[SOLVED] Sync timeout via Proxmox Backup Server

Tacioandrade

Renowned Member
Sep 14, 2012
124
19
83
Vitória da Conquista, Brazil
Hello everyone! I have a PBS running locally on my client and a PBS running on OVH to receive a copy of the data from the local PBS.
In this environment I currently have 8 VMs, of the 8 machines 7 are smaller than the PBS and can push the VMs without any problems, however the largest of them all is a SQL Server with 2 2TB disks, it gives this error and I have been unable to pull the backups from there since the 6th:

2025-03-13T05:00:09-03:00: sync snapshot vm/201/2025-03-09T03:00:16Z
2025-03-13T05:00:09-03:00: sync archive qemu-server.conf.blob
2025-03-13T05:00:09-03:00: sync archive drive-sata1.img.fidx
2025-03-13T05:05:35-03:00: downloaded 1.97 GiB (6.214 MiB/s)
2025-03-13T05:05:35-03:00: sync archive drive-sata0.img.fidx
2025-03-13T07:34:55-03:00: removing backup snapshot "/mnt/datastore/pbs-remoto/ns/kacyumara/vm/201/2025-03-09T03:00:16Z"
2025-03-13T07:34:55-03:00: percentage done: 15.00% (1/8 groups, 1/5 snapshots in group #2)
2025-03-13T07:34:55-03:00: sync group vm/201 failed - timed out

I would like to know if anyone knows of a way to increase the timeout or something like that so that I can pull up this VM!

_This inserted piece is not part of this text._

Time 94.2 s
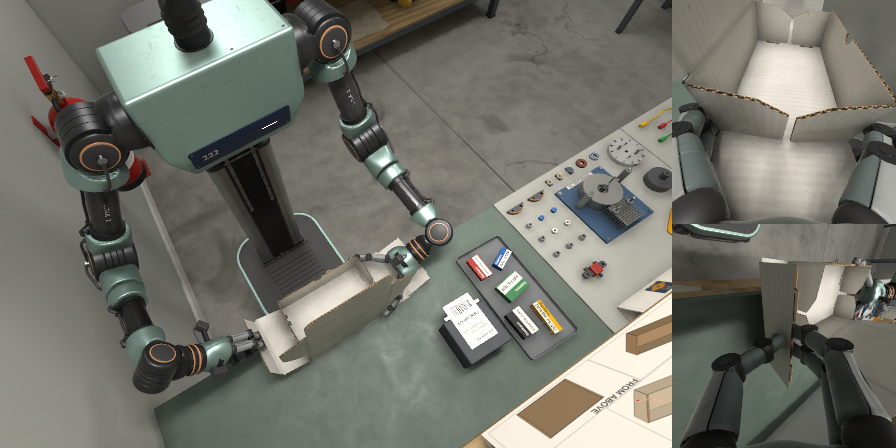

In this case, the full backup has already arrived, I believe that from the 5th to the 6th of this month there was some major change to the disk and it is causing this problem.
 
I've synced some large VMs. Never had this type of issue.
In fact, when it stops in the middle of a sync (reboot or whatever), it appears to go back and get the rest on next sync. (I've not looked at this closely, as I'm only concerned about the most recent backup syncing, not prior failures.)

My advice ... just off the cuff, I'd delete the synced backups from the target server and try again.

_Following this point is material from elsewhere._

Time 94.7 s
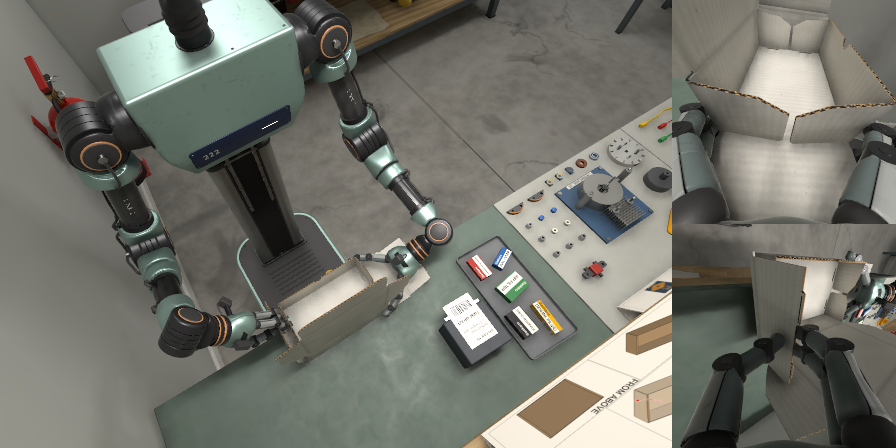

And if that doesn't get it, delete all the source backups.
Start over with a fresh backup of your 2tb machine and see if you can sync that.
 
Last edited:
you don't need to delete anything, just restart the sync (it will still make progress unless you run GC).

the timeout points at a network problem though, maybe something is throttling http2 connections?
 
  • Like
Reactions: Tacioandrade
It seems that I have solved it here, for some reason my PBS was closing connections when it was taking too long, I ended up solving it by doing the following tuning on my Debian/PBS.

I edited the /etc/sysctl.conf file and added the following content:

Code:
##Kernel
kernel.panic = 10
kernel.watchdog_thresh = 20

##Arrumando erro de E/S
vm.dirty_background_ratio = 10
vm.dirty_ratio = 20

##Trocas de Cache em RAM
vm.vfs_cache_pressure = 50

##Ativar Swap acima de 90%
vm.swappiness = 10

##Sempre reservar 512MB Ram
vm.min_free_kbytes = 524288

##Permitir a reutilização de sockets TIME_WAIT
net.ipv4.tcp_tw_reuse = 0
net.ipv4.tcp_fin_timeout = 120
net.ipv4.tcp_tw_reuse = 0

##Desativa IPv6
net.ipv6.conf.all.disable_ipv6 = 1
net.ipv6.conf.default.disable_ipv6 = 1
net.ipv6.conf.lo.disable_ipv6 = 1

##16 MB por soquete
net.core.rmem_max = 16777216
net.core.wmem_max = 16777216

##Maximo de backlogged sockets
net.core.somaxconn = 4096

# Aumenta o numero permitido de solicitacoes de sincronização pendentes
net.ipv4.tcp_max_syn_backlog = 8192
net.ipv4.tcp_syncookies = 1

##Aumenta o Fluxo
net.ipv4.tcp_rmem = 4096 87380 16777216
net.ipv4.tcp_wmem = 4096 65536 16777216
net.ipv4.tcp_window_scaling = 1
net.ipv4.tcp_adv_win_scale = 2

# Ajuda com o timeout da rede
net.ipv4.tcp_keepalive_time = 300
net.ipv4.tcp_keepalive_intvl = 60
net.ipv4.tcp_keepalive_probes = 9

After that, I ran sysctl -p to load the new settings and it's working perfectly.

I believe this isn't necessary in 99% of cases, but in my case it solved the problem! I believe what solved the problem in this case were the net.ipv4.tcp_keepalive and TIME_WAIT options. The rest of the options are tunings that I used to improve the performance of PBS in my environment based on documentation from friends and it seems to be working very well.

In their documentation, these options were smaller because the PBSs were on the same network or country, but not in my case, where the backup PBS is almost 200ms away in another country.
 
you don't need to delete anything, just restart the sync (it will still make progress unless you run GC).

the timeout points at a network problem though, maybe something is throttling http2 connections?
I believe that this was the problem, the timeout was occurring due to the distance between the PBSs, the main one is in Brazil and the Backup one is in Canada, almost 200ms apart and perhaps during peak link usage times, this latency was even higher, causing the timeout.

I ended up adjusting Debian to accept longer timeouts before dropping the connection and it seems that this solved my problem.
 
yeah, that would explain it. HTTP2 is pathologically slow with high latency links
 
  • Like
Reactions: Johannes S